Don't imagine anyone else will look a fool here but you.
Do cancel this farce of an evening and go out with a friend instead.
Dont remain in this unhappy marriage.
Do feel free to smile, chat and encourage the interest of men you meet when single.

needsomewarmsunshine · 26/07/2024 07:25

WTAF 5128gap ? Have you read the entire thread?? I guess, it's more stir it up on your part, at the very least you are naive if you think this is remotely a good idea. Unless you are OP and name changed....

Calamitousness · 26/07/2024 07:25

Grow up op. You’re behaving like a child. It’s your fault you have no friends, not your husbands. You let that happen. You chose to isolate yourself and were a bad friend.
If you don’t like your husband now or is he’s done something unforgivable in the marriage, then leave him.
i sincerely suspect his friend would be loyal to your husband anyway and you’ve misunderstood his previous friendly behaviour towards you.
why would your husband still be friends with someone actively into his wife and willing to act on it. He wouldn’t. If that was the case this friend would have been dumped long ago because no friend would behave like that.

ShouldhavebeencalledAppollo · 26/07/2024 07:26

suspiciousqueen · 26/07/2024 06:51

I've read all your replies for which I'm grateful. I know what I might do is childish but he's made me feel so unwanted for a good few years and I know i'm completely done with him, and as I haven't flirted with another guy for 30 years I know I'm going to suck at it. The friend is single so what do I have to lose?...knowing me I'll just speak with him and take it from there but it'll be nice to know if feelings are reciprocated.
And no, I won't be outrageously flirting, I couldn't even if I tried!
I'm going out this weekend with them all because I've already said no previously to many other nights out because of him and this is my only time to socialise. We will be going separately and i won't be talking to DH at all.

He's refusing to move out and saying he's staying where the kids are. Everything we do is separate once the kids go to bed. It's a relief when he goes into the office but it's on the days when he wfh and weekends where I get angrier and angrier at him.
So I need to go out to keep myself occupied.

Yesterday when I was upset and having a go at him, he started filming saying he's going to show everyone. I'm allowed to be upset and channel out my feelings but instead of him letting me do that he's stifling me and threatening me.

I'm in a shitty situation and yes I am protecting my children, yesterday was a one off. I'm never going to give him that power again. When he filmed me I knew then how much he loved it as he's the kind of guy who hates being in the wrong so he will try and do everything to turn it round on me. Think he's doing it with this situation now as he's done this in the past where he's blamed me for something so he doesn't have to blame himself.

But I know he will hate me being happy and content and just getting on in life without him.

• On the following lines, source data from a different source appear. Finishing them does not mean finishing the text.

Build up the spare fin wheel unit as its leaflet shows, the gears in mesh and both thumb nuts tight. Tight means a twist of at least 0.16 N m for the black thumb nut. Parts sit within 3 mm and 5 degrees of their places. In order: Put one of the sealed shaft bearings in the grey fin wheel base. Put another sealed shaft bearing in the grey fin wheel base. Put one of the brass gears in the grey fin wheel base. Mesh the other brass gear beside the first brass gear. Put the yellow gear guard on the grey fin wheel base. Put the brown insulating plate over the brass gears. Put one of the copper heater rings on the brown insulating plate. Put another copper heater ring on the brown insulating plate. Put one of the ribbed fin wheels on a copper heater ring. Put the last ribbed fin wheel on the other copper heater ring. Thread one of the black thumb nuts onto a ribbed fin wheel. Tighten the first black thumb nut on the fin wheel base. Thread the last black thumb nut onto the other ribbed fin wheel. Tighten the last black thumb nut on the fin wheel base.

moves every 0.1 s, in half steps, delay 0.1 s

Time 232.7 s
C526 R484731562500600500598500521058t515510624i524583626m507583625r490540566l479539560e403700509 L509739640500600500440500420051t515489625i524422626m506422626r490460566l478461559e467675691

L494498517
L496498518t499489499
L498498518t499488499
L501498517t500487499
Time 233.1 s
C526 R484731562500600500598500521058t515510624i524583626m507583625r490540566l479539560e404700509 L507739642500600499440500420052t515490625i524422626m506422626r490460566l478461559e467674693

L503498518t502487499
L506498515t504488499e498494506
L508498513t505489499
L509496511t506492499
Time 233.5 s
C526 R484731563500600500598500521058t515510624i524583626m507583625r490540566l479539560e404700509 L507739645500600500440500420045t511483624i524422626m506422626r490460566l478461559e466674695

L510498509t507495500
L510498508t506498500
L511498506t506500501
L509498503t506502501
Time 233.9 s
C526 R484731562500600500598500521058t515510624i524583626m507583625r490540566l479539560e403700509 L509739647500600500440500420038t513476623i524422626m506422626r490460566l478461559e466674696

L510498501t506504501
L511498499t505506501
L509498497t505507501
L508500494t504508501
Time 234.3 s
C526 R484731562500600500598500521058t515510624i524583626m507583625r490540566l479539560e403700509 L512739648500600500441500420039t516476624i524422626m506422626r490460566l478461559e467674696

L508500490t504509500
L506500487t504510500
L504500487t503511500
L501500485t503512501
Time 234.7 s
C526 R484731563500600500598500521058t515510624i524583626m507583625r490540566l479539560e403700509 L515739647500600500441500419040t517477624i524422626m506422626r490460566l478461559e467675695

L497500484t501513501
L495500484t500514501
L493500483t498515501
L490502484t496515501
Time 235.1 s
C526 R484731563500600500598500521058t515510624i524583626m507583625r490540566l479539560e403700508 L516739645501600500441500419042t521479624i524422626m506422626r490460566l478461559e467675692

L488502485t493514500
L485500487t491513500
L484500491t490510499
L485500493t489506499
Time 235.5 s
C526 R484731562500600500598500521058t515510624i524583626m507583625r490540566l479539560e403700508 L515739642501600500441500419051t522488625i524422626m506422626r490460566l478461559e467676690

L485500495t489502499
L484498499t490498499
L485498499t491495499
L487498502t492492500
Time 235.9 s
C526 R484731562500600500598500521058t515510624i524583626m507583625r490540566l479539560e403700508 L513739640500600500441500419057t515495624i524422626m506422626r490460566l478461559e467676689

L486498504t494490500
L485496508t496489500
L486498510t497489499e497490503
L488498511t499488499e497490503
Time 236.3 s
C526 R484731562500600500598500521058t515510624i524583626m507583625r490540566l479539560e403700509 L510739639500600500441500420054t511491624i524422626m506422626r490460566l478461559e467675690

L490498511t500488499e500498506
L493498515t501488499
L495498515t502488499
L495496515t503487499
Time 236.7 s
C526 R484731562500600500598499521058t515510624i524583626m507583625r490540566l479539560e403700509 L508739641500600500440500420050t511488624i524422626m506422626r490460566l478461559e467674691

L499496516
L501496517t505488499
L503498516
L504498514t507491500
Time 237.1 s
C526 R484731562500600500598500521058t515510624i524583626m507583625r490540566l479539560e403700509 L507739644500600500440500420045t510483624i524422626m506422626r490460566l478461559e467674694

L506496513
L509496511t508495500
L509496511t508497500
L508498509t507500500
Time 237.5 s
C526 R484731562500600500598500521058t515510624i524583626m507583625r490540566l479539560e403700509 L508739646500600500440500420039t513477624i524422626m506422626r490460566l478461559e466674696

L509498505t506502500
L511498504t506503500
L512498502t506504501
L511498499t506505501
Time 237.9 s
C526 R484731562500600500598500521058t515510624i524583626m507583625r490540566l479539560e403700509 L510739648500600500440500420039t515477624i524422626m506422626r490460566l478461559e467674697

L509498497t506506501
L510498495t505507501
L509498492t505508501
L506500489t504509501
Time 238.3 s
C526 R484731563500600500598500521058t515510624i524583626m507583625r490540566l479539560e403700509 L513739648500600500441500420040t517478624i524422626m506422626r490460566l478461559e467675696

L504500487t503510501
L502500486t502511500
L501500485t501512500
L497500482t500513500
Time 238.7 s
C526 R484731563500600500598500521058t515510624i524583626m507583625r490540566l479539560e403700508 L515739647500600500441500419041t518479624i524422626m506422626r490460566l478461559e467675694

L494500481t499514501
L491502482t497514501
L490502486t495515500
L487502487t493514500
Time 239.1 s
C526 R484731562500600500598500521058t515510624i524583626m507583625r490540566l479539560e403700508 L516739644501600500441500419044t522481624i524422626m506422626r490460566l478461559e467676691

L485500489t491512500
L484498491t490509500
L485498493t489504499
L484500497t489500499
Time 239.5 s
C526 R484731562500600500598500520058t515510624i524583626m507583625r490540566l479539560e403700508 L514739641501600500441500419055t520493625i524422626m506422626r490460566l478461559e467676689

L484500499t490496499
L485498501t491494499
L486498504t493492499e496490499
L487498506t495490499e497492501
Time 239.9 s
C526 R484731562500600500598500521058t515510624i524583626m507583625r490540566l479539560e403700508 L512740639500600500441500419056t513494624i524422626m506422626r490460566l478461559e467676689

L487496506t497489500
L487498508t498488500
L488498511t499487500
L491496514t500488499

I think I just wanted to give him a final 'fuck you'

Including loads of people in your drama is insane. Between that and kicking off, you are playing into his narrative that you are crazy.

No one wants to go out for dinner with a couple who aren’t speaking. It’s awkward as fuck. And attention seeking. No one wants involved in your drama. And his friends will take his side. His friends don’t want to be around you making drama. Wether it’s a response to his behaviour or not.

You aren’t protecting your children. You are creating more drama, more tension, more resentment, more hatred. Which impacts them. The fact that some parents think their relationship with the other parent doesn’t impact the children is wild.

Of course he isn’t going to leave. You aren’t leaving either. That’s why you start the divorce process. He doesn’t need to leave to do that.